We have a closure named NodeImpl.OnCaughtUp, which is responsible for the catching up process for every stale node/replicator on a leader. This closure is created every time we call NodeImpl.ConfigurationCtx#addNewPeers which happens on a raft configuration change, for example when we call NodeImpl#changePeerAndLearners. In NodeImpl.ConfigurationCtx#addNewPeers method we assign OnCaughtUp closure with a corresponding replicator for a stale node. This is done inside ReplicatorGroupImpl#waitCaughtUp by calling Replicator#waitForCaughtUp. To be more precise, we save the closure in a field Replicator#catchUpClosure and also we schedule timer on a replicator to call Replicator#onCatchUpTimedOut (by default it is called after election timeout).

Closure invocation

So, we saved closure, it is time to discuss what happens when the closure is run. It happens in Replicator#notifyOnCaughtUp, we call this method with a status of success or failure of a catching up process and propagate it to the closure by setting Status.setError(int, java.lang.String, java.lang.Object...). When the closure is run, NodeImpl#onCaughtUp is called, this method checks the status of a process and here we have several outcomes:

  • Status is OK and NodeImpl.ConfigurationCtx#onCaughtUp with a success flag equals true is called, so we can move to NodeImpl.ConfigurationCtx.nextStage in a configuration changing process.
  • Status is Error and more specific, it is timeout, so we retry catching up process by creating a new NodeImpl.OnCaughtUp closure calling the same Replicator#waitForCaughtUp that we described before.
  • If retrying went wrong or Status is Error and is not a timeout, we call NodeImpl.ConfigurationCtx#onCaughtUp with a success flag equals false, so the whole process of a configuration changing is reset with RaftError.ECATCHUP and corresponding RaftGroupEventsListener#onReconfigurationError is called.
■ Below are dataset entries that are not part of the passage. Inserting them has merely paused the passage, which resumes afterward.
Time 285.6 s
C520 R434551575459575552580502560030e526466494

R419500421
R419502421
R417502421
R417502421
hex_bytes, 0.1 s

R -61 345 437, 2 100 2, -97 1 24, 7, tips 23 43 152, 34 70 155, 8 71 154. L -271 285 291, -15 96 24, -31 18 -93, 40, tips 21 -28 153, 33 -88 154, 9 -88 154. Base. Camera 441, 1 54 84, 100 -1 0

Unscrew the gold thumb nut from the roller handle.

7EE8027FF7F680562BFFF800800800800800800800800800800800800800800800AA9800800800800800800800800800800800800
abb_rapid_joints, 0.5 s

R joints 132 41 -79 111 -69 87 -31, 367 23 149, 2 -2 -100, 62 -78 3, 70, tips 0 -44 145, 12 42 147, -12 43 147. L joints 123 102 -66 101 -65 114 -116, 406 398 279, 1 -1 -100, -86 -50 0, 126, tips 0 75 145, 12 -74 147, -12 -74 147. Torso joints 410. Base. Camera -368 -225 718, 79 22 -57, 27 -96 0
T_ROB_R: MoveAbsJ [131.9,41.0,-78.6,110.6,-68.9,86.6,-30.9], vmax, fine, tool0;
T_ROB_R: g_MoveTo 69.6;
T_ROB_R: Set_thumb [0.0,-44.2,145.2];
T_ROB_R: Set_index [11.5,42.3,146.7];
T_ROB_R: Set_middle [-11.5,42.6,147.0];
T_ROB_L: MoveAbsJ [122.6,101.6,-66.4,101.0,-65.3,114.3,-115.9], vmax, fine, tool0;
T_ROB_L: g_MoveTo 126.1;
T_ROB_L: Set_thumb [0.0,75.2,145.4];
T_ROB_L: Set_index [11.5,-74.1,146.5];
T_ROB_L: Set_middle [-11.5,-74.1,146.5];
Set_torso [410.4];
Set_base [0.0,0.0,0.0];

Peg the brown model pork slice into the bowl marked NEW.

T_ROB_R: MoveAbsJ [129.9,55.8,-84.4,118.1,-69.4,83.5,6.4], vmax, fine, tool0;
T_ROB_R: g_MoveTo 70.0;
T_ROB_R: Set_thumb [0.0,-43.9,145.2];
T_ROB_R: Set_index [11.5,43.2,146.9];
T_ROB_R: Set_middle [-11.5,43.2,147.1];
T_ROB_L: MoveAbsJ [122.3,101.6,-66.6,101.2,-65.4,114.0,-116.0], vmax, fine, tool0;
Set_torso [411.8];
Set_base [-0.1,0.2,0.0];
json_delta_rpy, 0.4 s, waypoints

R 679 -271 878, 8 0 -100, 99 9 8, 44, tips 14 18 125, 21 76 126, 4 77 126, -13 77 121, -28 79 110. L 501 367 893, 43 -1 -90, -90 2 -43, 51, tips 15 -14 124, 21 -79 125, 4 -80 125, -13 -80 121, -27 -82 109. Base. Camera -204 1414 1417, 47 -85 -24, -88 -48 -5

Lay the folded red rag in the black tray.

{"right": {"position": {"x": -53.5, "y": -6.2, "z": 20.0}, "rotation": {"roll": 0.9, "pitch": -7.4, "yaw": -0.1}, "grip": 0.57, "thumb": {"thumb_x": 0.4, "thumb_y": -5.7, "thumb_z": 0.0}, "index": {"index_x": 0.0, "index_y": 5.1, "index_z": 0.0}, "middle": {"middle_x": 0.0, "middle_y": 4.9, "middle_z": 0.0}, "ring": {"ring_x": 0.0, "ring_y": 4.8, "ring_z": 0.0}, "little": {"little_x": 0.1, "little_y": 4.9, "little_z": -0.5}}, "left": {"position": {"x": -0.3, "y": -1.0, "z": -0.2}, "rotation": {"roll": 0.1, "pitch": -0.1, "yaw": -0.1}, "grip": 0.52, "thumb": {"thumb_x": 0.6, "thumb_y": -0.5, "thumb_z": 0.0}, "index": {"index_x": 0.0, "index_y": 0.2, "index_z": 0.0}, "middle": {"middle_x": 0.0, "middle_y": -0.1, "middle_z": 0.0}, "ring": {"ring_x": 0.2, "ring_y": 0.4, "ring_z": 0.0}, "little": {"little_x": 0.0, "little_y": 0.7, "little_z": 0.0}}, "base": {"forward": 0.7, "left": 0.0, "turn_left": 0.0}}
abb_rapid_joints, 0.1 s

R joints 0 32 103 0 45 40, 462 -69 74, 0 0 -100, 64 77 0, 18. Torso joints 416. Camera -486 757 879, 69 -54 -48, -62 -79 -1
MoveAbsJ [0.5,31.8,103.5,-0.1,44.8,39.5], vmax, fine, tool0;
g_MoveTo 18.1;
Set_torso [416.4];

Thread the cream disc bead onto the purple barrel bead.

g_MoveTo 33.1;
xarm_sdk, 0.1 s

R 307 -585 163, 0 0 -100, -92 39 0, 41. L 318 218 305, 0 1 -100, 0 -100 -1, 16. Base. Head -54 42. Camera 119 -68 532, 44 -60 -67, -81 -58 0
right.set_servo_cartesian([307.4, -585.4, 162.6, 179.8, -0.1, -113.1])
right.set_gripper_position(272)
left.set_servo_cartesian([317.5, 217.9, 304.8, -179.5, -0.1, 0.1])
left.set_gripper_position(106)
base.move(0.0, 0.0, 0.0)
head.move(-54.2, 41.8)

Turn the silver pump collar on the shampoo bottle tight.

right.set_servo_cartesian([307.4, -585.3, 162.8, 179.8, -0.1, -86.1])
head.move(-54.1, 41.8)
Note that we do not preserve the original reason for failed catch up. Also, it is important, that RaftGroupEventsListener#onReconfigurationError can be called, when a current leader stepped down. In that case ConfigurationCtx#reset(org.apache.ignite.raft.jraft.Status) with status equals null will be called, and this null value will be passed to RaftGroupEventsListener#onReconfigurationError.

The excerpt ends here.